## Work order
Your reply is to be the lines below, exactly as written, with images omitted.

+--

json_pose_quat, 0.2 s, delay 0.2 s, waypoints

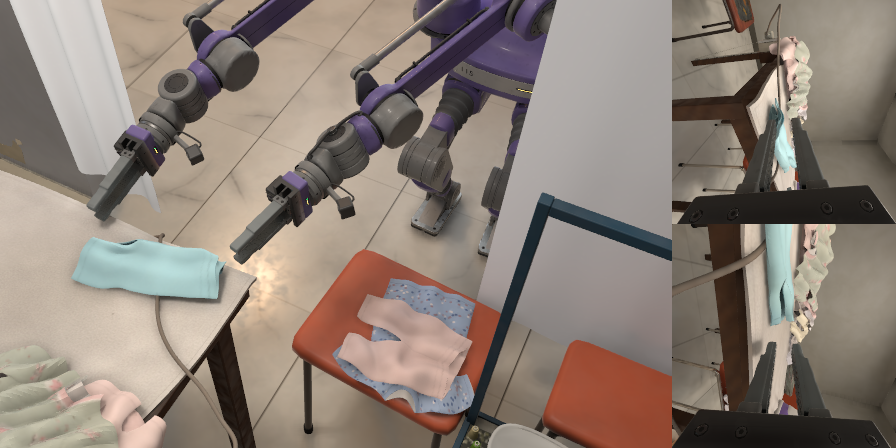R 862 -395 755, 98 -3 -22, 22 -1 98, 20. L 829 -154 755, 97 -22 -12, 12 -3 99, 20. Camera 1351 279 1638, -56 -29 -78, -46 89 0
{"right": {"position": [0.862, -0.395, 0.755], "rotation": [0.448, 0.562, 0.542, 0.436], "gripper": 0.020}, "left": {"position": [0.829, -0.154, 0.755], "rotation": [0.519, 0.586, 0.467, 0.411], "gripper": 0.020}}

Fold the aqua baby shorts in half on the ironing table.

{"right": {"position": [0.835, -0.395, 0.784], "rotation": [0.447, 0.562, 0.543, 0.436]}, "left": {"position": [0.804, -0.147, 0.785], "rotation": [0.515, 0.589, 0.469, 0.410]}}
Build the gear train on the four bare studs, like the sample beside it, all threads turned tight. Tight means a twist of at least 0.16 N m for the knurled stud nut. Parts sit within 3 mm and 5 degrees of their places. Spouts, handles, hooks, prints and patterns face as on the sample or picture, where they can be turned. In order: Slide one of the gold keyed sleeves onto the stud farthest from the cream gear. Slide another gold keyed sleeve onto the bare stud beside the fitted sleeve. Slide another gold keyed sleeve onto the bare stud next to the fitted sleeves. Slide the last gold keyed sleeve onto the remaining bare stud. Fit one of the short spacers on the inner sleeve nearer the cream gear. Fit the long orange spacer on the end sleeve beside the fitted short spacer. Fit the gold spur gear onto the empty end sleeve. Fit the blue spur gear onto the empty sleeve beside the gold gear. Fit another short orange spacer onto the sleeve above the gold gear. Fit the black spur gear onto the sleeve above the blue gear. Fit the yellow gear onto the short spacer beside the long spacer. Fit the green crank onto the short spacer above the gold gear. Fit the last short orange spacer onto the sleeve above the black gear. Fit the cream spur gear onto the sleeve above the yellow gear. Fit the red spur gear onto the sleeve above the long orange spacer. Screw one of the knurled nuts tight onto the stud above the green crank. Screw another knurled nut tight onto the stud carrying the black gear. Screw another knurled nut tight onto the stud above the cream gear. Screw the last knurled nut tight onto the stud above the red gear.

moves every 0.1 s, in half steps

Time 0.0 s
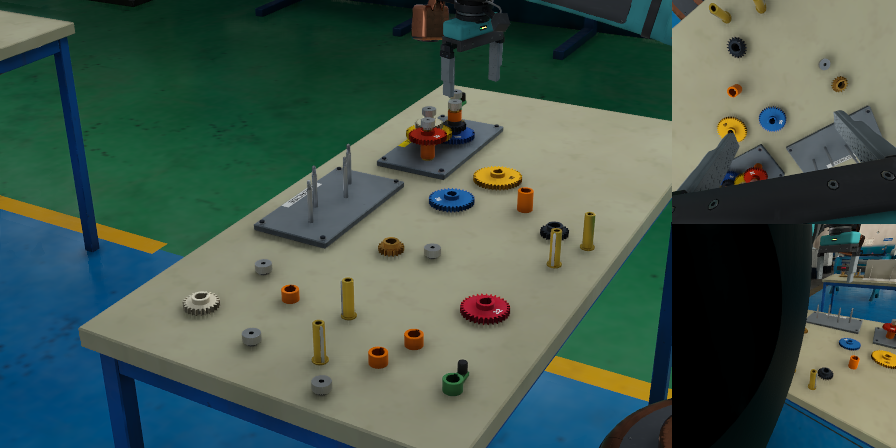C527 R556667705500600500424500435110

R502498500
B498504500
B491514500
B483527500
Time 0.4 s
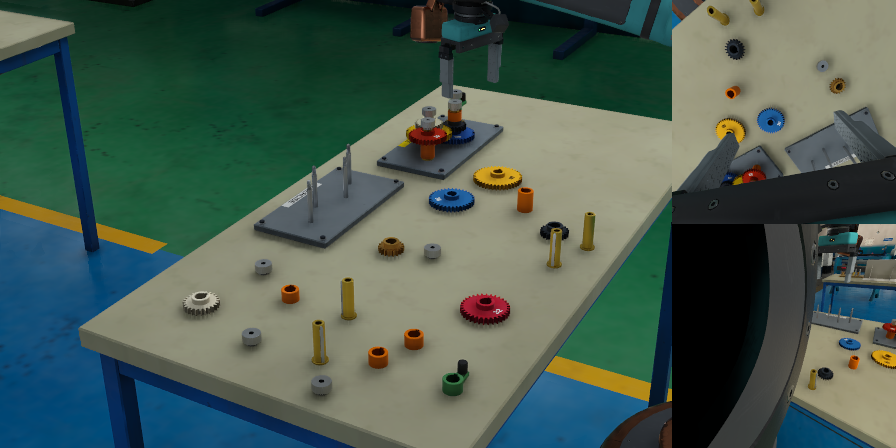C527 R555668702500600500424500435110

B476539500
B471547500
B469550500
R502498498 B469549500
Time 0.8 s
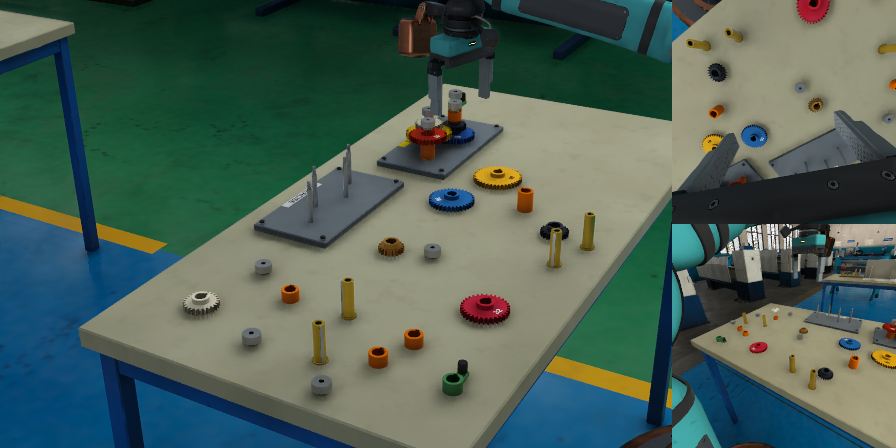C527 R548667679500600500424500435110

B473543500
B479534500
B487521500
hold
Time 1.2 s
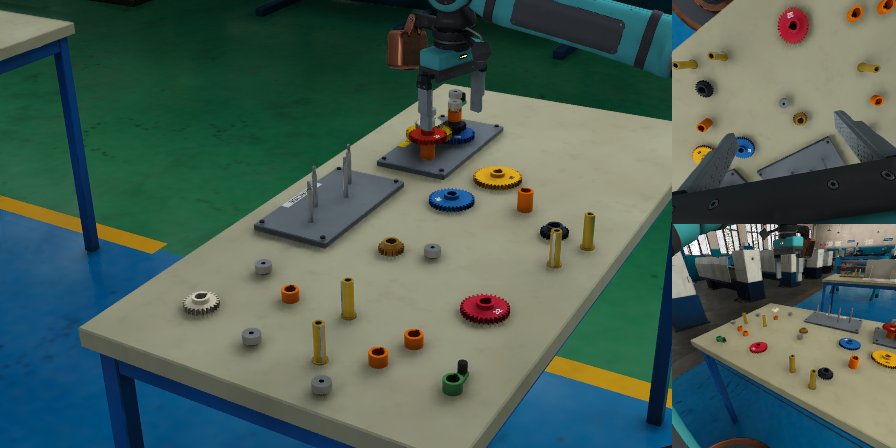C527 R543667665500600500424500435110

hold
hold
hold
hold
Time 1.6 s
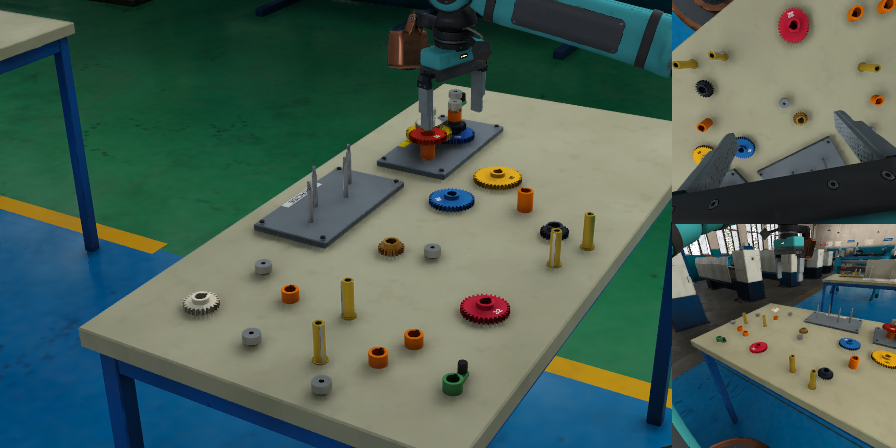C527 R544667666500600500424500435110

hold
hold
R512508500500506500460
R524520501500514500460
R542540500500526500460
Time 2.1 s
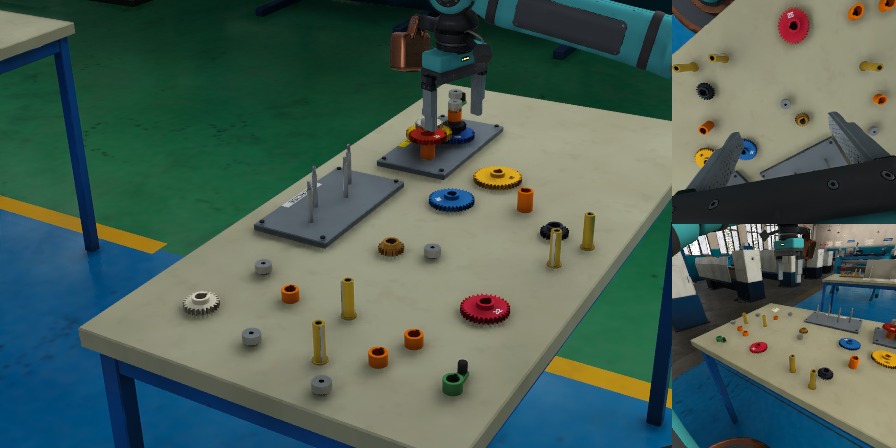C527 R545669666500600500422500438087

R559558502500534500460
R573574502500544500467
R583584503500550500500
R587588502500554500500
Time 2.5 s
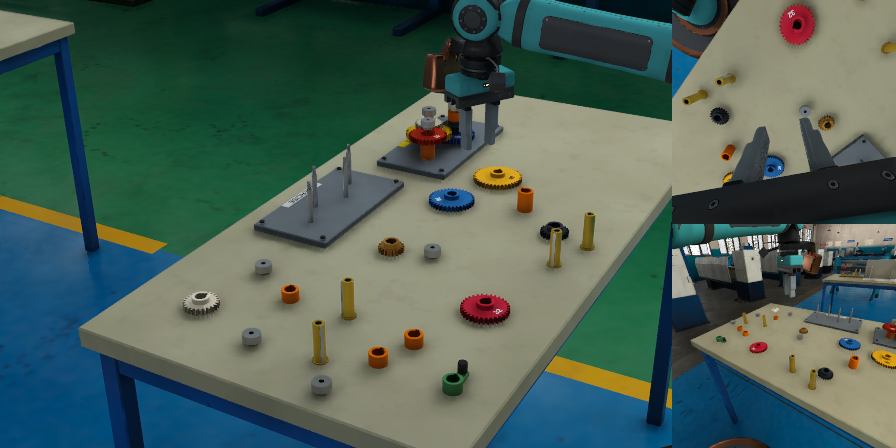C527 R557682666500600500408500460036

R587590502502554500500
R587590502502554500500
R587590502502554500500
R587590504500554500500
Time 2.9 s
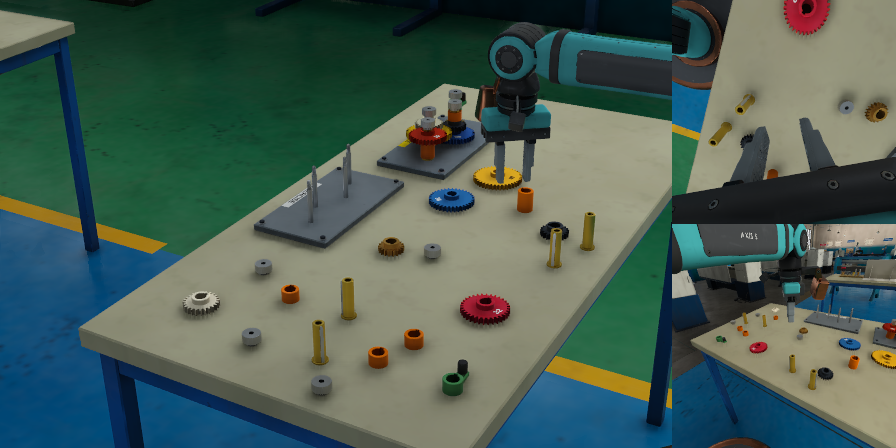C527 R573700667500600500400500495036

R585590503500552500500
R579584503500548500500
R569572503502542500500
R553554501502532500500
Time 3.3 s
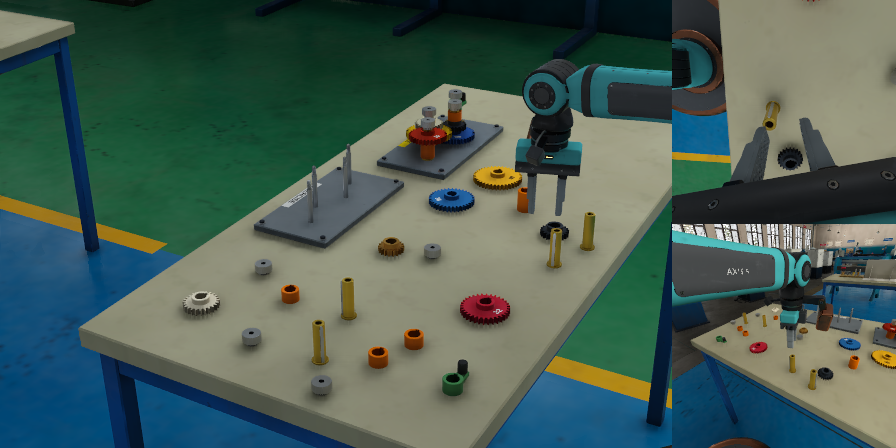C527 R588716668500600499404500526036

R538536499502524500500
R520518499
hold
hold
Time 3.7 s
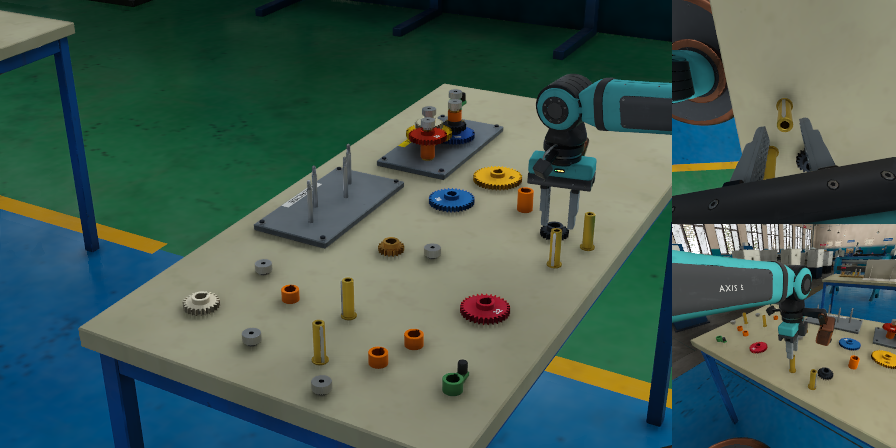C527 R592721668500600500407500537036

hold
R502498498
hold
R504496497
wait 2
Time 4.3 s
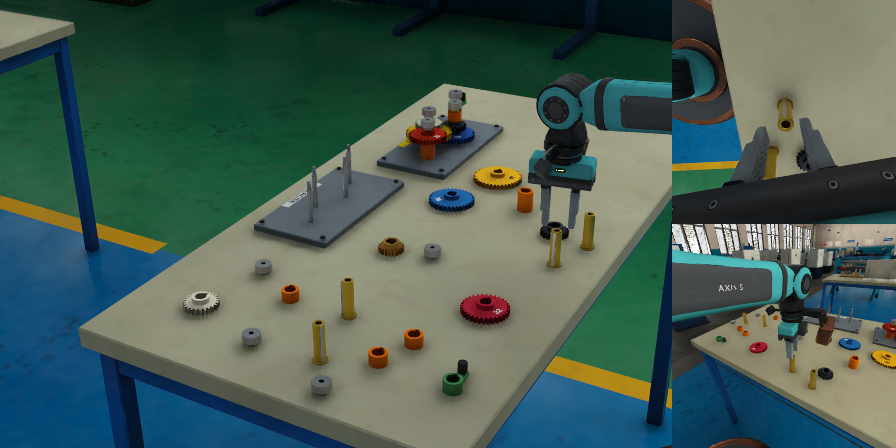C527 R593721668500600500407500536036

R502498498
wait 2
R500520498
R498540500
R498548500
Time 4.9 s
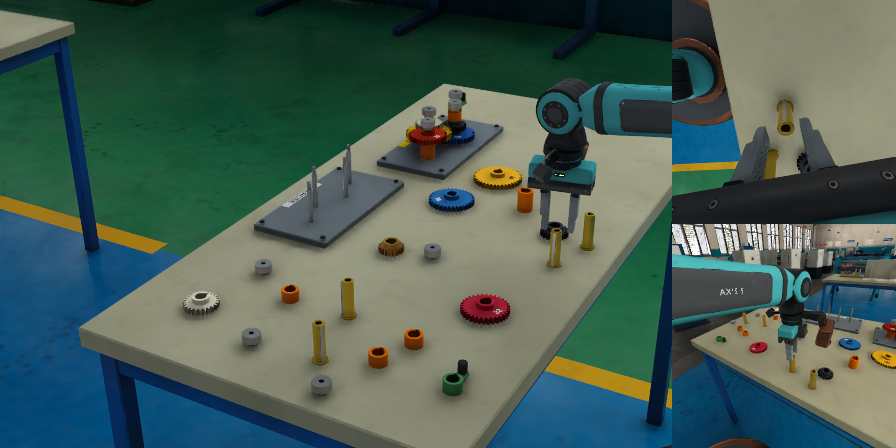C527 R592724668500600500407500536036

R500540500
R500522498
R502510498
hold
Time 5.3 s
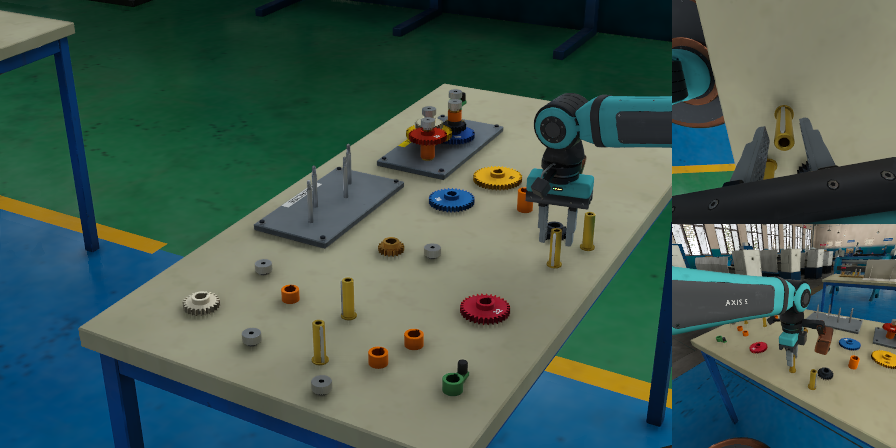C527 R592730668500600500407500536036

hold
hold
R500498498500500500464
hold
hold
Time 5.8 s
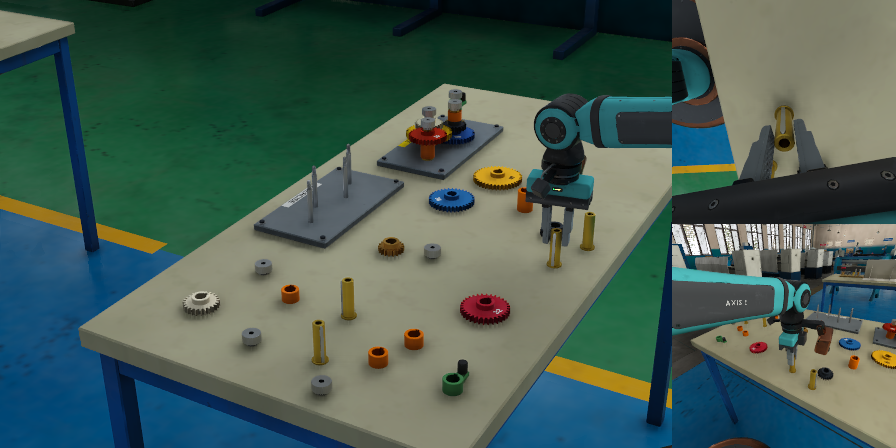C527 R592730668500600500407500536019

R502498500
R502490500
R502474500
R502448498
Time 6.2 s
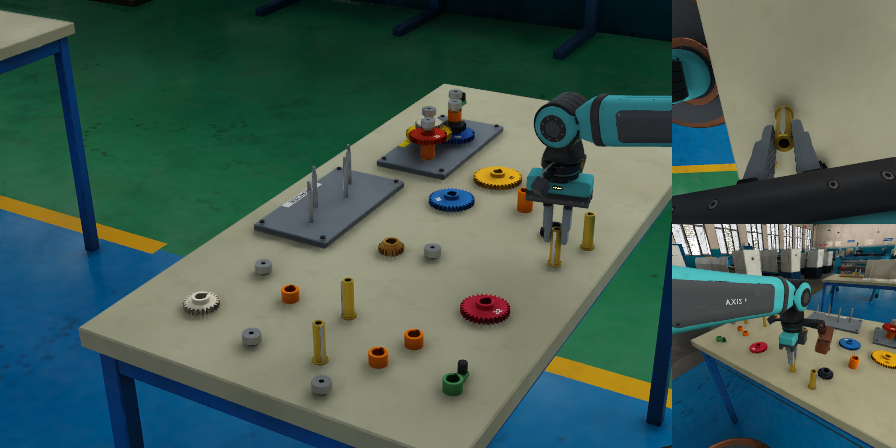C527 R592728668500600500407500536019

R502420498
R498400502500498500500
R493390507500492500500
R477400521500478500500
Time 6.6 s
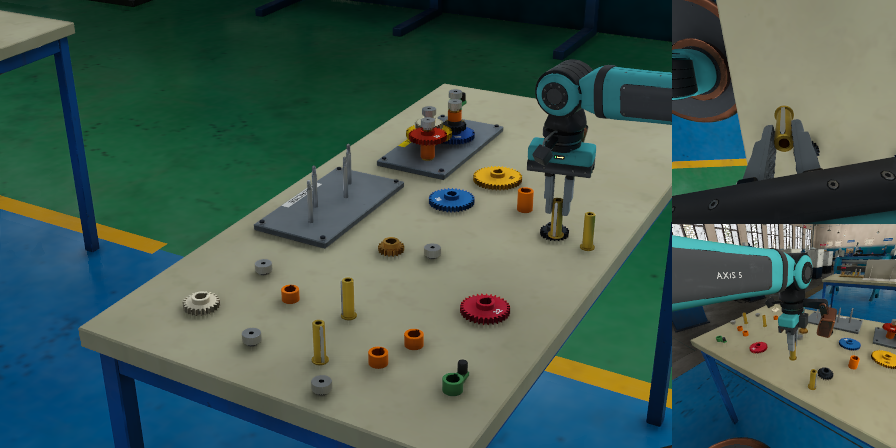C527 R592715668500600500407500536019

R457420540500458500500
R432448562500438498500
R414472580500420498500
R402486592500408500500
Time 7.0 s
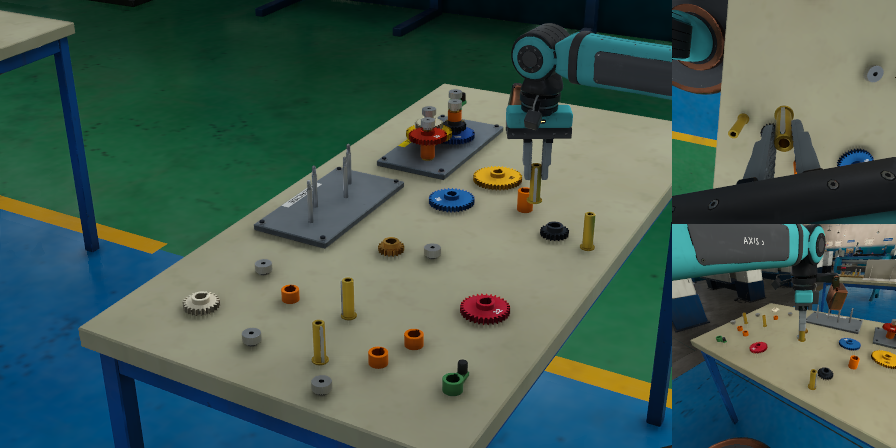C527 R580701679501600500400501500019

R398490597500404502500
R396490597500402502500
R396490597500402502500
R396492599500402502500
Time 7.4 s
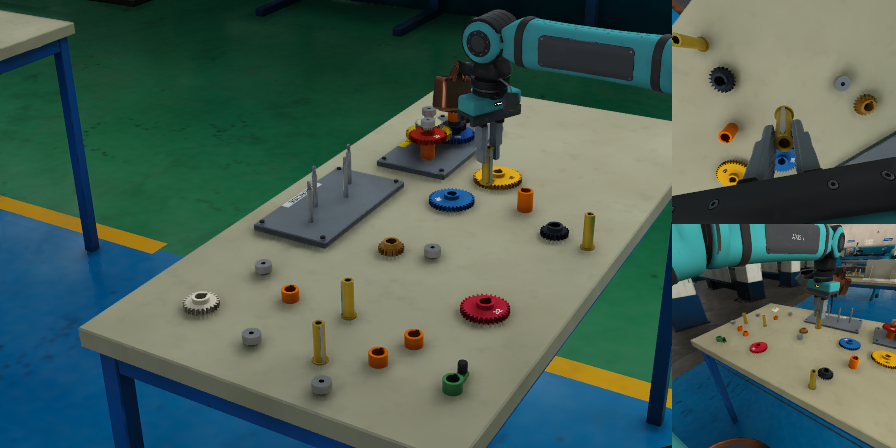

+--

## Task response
json_pose_quat, 0.2 s, delay 0.2 s, waypoints

R 862 -395 755, 98 -3 -22, 22 -1 98, 20. L 829 -154 755, 97 -22 -12, 12 -3 99, 20. Camera 1351 279 1638, -56 -29 -78, -46 89 0
{"right": {"position": [0.862, -0.395, 0.755], "rotation": [0.448, 0.562, 0.542, 0.436], "gripper": 0.020}, "left": {"position": [0.829, -0.154, 0.755], "rotation": [0.519, 0.586, 0.467, 0.411], "gripper": 0.020}}

Fold the aqua baby shorts in half on the ironing table.

{"right": {"position": [0.835, -0.395, 0.784], "rotation": [0.447, 0.562, 0.543, 0.436]}, "left": {"position": [0.804, -0.147, 0.785], "rotation": [0.515, 0.589, 0.469, 0.410]}}
Build the gear train on the four bare studs, like the sample beside it, all threads turned tight. Tight means a twist of at least 0.16 N m for the knurled stud nut. Parts sit within 3 mm and 5 degrees of their places. Spouts, handles, hooks, prints and patterns face as on the sample or picture, where they can be turned. In order: Slide one of the gold keyed sleeves onto the stud farthest from the cream gear. Slide another gold keyed sleeve onto the bare stud beside the fitted sleeve. Slide another gold keyed sleeve onto the bare stud next to the fitted sleeves. Slide the last gold keyed sleeve onto the remaining bare stud. Fit one of the short spacers on the inner sleeve nearer the cream gear. Fit the long orange spacer on the end sleeve beside the fitted short spacer. Fit the gold spur gear onto the empty end sleeve. Fit the blue spur gear onto the empty sleeve beside the gold gear. Fit another short orange spacer onto the sleeve above the gold gear. Fit the black spur gear onto the sleeve above the blue gear. Fit the yellow gear onto the short spacer beside the long spacer. Fit the green crank onto the short spacer above the gold gear. Fit the last short orange spacer onto the sleeve above the black gear. Fit the cream spur gear onto the sleeve above the yellow gear. Fit the red spur gear onto the sleeve above the long orange spacer. Screw one of the knurled nuts tight onto the stud above the green crank. Screw another knurled nut tight onto the stud carrying the black gear. Screw another knurled nut tight onto the stud above the cream gear. Screw the last knurled nut tight onto the stud above the red gear.

moves every 0.1 s, in half steps

Time 0.0 s
C527 R556667705500600500424500435110

R502498500
B498504500
B491514500
B483527500
Time 0.4 s
C527 R555668702500600500424500435110

B476539500
B471547500
B469550500
R502498498 B469549500
Time 0.8 s
C527 R548667679500600500424500435110

B473543500
B479534500
B487521500
hold
Time 1.2 s
C527 R543667665500600500424500435110

hold
hold
hold
hold
Time 1.6 s
C527 R544667666500600500424500435110

hold
hold
R512508500500506500460
R524520501500514500460
R542540500500526500460
Time 2.1 s
C527 R545669666500600500422500438087

R559558502500534500460
R573574502500544500467
R583584503500550500500
R587588502500554500500
Time 2.5 s
C527 R557682666500600500408500460036

R587590502502554500500
R587590502502554500500
R587590502502554500500
R587590504500554500500
Time 2.9 s
C527 R573700667500600500400500495036

R585590503500552500500
R579584503500548500500
R569572503502542500500
R553554501502532500500
Time 3.3 s
C527 R588716668500600499404500526036

R538536499502524500500
R520518499
hold
hold
Time 3.7 s
C527 R592721668500600500407500537036

hold
R502498498
hold
R504496497
wait 2
Time 4.3 s
C527 R593721668500600500407500536036

R502498498
wait 2
R500520498
R498540500
R498548500
Time 4.9 s
C527 R592724668500600500407500536036

R500540500
R500522498
R502510498
hold
Time 5.3 s
C527 R592730668500600500407500536036

hold
hold
R500498498500500500464
hold
hold
Time 5.8 s
C527 R592730668500600500407500536019

R502498500
R502490500
R502474500
R502448498
Time 6.2 s
C527 R592728668500600500407500536019

R502420498
R498400502500498500500
R493390507500492500500
R477400521500478500500
Time 6.6 s
C527 R592715668500600500407500536019

R457420540500458500500
R432448562500438498500
R414472580500420498500
R402486592500408500500
Time 7.0 s
C527 R580701679501600500400501500019

R398490597500404502500
R396490597500402502500
R396490597500402502500
R396492599500402502500
Time 7.4 s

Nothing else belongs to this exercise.